Published online by Cambridge University Press: 01 January 2022
There is currently a consensus among comparative psychologists that nonhuman animals are capable of some forms of mindreading. Several philosophers and psychologists have criticized this consensus, however, arguing that there is a “logical problem” with the experimental approach used to test for mindreading in nonhuman animals. I argue that the logical problem is no more than a version of the general skeptical problem known as the theoretician’s dilemma. As such, it is not a problem that comparative psychologists must solve before providing evidence for mindreading.
This paper was presented to the Philosophy of Science Research Group at Washington University in St. Louis, Missouri.
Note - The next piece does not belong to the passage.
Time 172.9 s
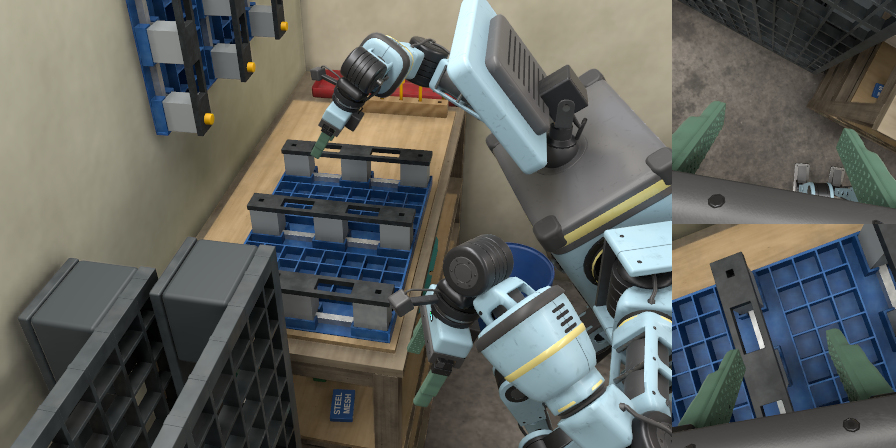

I thank the members of that group for their helpful comments and discussion. I also thank William Bechtel, Nancy Cartwright, and C. Kenneth Waters for discussions that led to the development of the main ideas presented here, Carl Craver for detailed comments on the penultimate draft, and three anonymous reviewers for their careful and constructive feedback.
The title of this paper is inspired by Callender and Cohen’s article “There Is No Special Problem about Scientific Representation” (2006). Callender and Cohen argue that the problems of scientific representation are just the problems of representation in general and thus that the proposed solutions for the latter can be applied to the former. Similarly, I argue that the problems involved in establishing the claim that nonhuman animals mindread are no different from the problems involved in establishing any theoretical claim in science. Thus, the proposed solutions to the latter can be applied to the former.